В тюрьме Портер работал в лазарете и писал рассказы, подыскивая себе псевдоним. В конце концов, он остановил свой выбор на варианте О. Генри (часто неверно записывается наподобие ирландской фамилии O’Henry - О’Генри). Происхождение его не совсем ясно. Сам писатель утверждал в интервью, что имя Генри взято из колонки светских новостей в газете, а инициал О. выбран как самая простая буква. Одной из газет он сообщил, что О. расшифровывается как Olivier (французское имя Оливье), и действительно, несколько рассказов он опубликовал там под именем Olivier Henry. По другим данным, это имя известного французского фармацевта Этьена Осеана Анри (Etienne Ocean Henry), медицинский справочник которого был популярен в то время. Ещё одну гипотезу выдвинул писатель и учёный Гай Дэвенпорт: «О. Генри» не что иное, как сокращение названия тюрьмы, где сидел автор - Ohio Penitentiary. Первый свой рассказ под этим псевдонимом - «Рождественский подарок Дика-Свистуна», напечатанный в 1899 году в «Журнале Мак Клюра» (Mc Clure’s Magazine), - он написал в тюрьме.

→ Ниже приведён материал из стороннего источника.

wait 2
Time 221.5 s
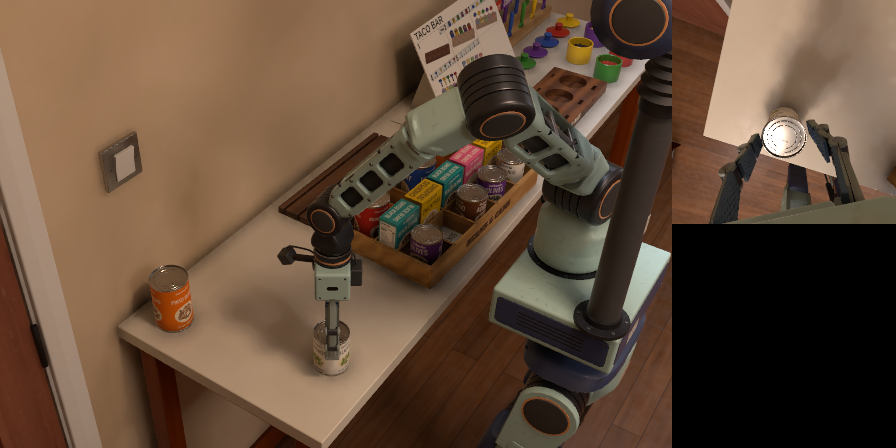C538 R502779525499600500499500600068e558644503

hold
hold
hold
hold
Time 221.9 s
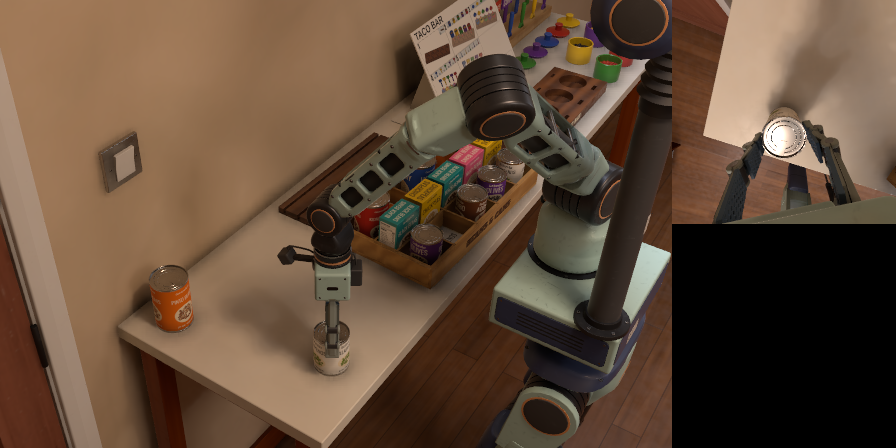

Единственный роман О. Генри - «Короли и капуста» (Cabbages and Kings) - вышел в 1904 году. За ним последовали сборники рассказов: «Четыре миллиона» (The four million, 1906), «Горящий светильник» (The trimmed Lamp, 1907), «Сердце Запада» (Heart of the West, 1907), «Голос города» (The Voice of the City, 1908), «Благородный жулик» (The Gentle Grafter, 1908), «Пути судьбы» (Roads of Destiny, 1909), «Избранное» (Options, 1909), «Точные дела» (Strictly Business, 1910) и «Коловращение» (Whirligigs, 1910).

В конце жизни О. Генри страдал от цирроза печени и диабета. Писатель скончался 5 июня 1910 года в Нью-Йорке.

В сборник «Постскриптумы» (Postscripts), изданный уже после смерти О. Генри, вошли фельетоны, наброски и юмористические заметки, написанные им для газеты «Почта» (Хьюстон, штат Техас, 1895-1896). Всего О. Генри написано 273 рассказа, полное собрание его произведений составляет 18 томов.

СТОП! Рассказ О. Генри «Без вымысла» можно прочитать на английском языке и затем проверить себя — Уровень рассказа соответствует среднему уровню (intermediate) , сложные слова выделены в тексте и переведены. Изучайте английский, читая мировую литературу.

Я работал внештатным сотрудником в одной газете и надеялся, что когда-нибудь меня переведут на постоянное жалованье. В конце длинного стола, заваленного газетными вырезками, было мое местечко. Я писал обо всем, что нашептывал, трубил и кричал мне огромный город во время моих блужданий по его улицам. Заработок мой не был регулярным.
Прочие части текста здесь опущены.